Similarly, impoverished women relied on opium to numb themselves from the suffering and hardship resulting from societal collapse. Others, trapped in cycles of addiction and economic desperation, had few options but to remain in the trade. In spaces like Daikan’en, the lines between drug use and survival blurred, highlighting how gendered exploitation was embedded in the opium economy.
What Manchukuo can teach us about today’s advertising
While the explicit sexualisation of opium consumption may seem like a relic of the past, its implications resonate far beyond the history of Manchukuo. It reveals how gendered and sexualised labour has long been used to sustain illicit economies and how vice industries have thrived by commodifying the bodies of women. In Manchukuo’s opium dens, the fusion of narcotics and sexuality was not just a selling tactic – it was a fundamental pillar of the industry itself.
As such, the case of Manchukuo offers a historical perspective on how gender and commerce intersect in ways that reinforce societal inequalities. Just as opium dens used female attendants to market their product, today’s advertising industry continues to use explicitly sexualised and gendered images to advertise their products.
Indeed, today’s advertising operates under different cultural and legal frameworks, but the fundamental strategy remains familiar. The sexualised portrayal of women is still used to shape consumer aspirations and to reinforce ideas about desirability. While some industries have made efforts to promote more diverse and equitable representations, the underlying dynamic persists.
Recognising these patterns is crucial for challenging the normalisation of such representations. While today’s media operates under more regulations than in the past, questions remain about the broader impact of these portrayals on societal attitudes toward gender. Are we truly moving beyond the exploitation of women’s bodies in marketing, or are we simply repackaging old strategies in new forms?
Addressing these issues requires not only regulation and policy change but also a broader cultural shift towards more equitable and respectful representations of women in media and commerce.

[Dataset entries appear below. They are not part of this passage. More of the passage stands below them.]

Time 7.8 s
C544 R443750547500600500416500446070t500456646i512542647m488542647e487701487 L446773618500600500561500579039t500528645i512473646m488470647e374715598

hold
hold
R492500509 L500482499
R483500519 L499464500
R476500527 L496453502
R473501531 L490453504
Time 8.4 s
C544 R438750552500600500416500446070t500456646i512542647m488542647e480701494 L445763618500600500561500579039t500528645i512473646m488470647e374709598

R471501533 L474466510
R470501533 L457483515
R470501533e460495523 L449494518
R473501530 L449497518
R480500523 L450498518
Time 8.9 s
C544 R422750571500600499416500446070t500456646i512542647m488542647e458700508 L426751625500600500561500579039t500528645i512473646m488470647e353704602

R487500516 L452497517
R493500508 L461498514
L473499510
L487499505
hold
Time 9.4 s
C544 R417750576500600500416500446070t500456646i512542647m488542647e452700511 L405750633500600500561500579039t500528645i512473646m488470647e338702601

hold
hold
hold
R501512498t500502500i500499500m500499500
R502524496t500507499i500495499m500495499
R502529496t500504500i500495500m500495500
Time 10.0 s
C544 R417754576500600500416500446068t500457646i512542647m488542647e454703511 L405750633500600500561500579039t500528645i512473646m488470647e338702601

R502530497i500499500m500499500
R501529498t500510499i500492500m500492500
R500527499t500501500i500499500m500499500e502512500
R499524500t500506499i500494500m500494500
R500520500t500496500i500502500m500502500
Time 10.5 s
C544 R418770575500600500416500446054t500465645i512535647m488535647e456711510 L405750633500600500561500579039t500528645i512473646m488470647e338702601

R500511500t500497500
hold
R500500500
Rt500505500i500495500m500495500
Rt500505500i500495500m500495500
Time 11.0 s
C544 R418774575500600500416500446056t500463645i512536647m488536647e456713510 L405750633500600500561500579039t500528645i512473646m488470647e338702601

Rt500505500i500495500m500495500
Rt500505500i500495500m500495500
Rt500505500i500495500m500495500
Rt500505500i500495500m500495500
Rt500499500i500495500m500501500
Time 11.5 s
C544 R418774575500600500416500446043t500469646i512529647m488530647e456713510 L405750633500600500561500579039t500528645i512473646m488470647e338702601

Understanding the historical roots of these practices can help us critically assess their modern forms – and work towards a society where women are valued for more than just their appearance.
Ming Gao is a research scholar of East Asian Studies at the Australian Catholic University. He researches the gendered dynamics of violence, emotions, women’s history, and the Japanese empire.
He has written extensively on contemporary and historical issues related to Japan, South Korea, and China.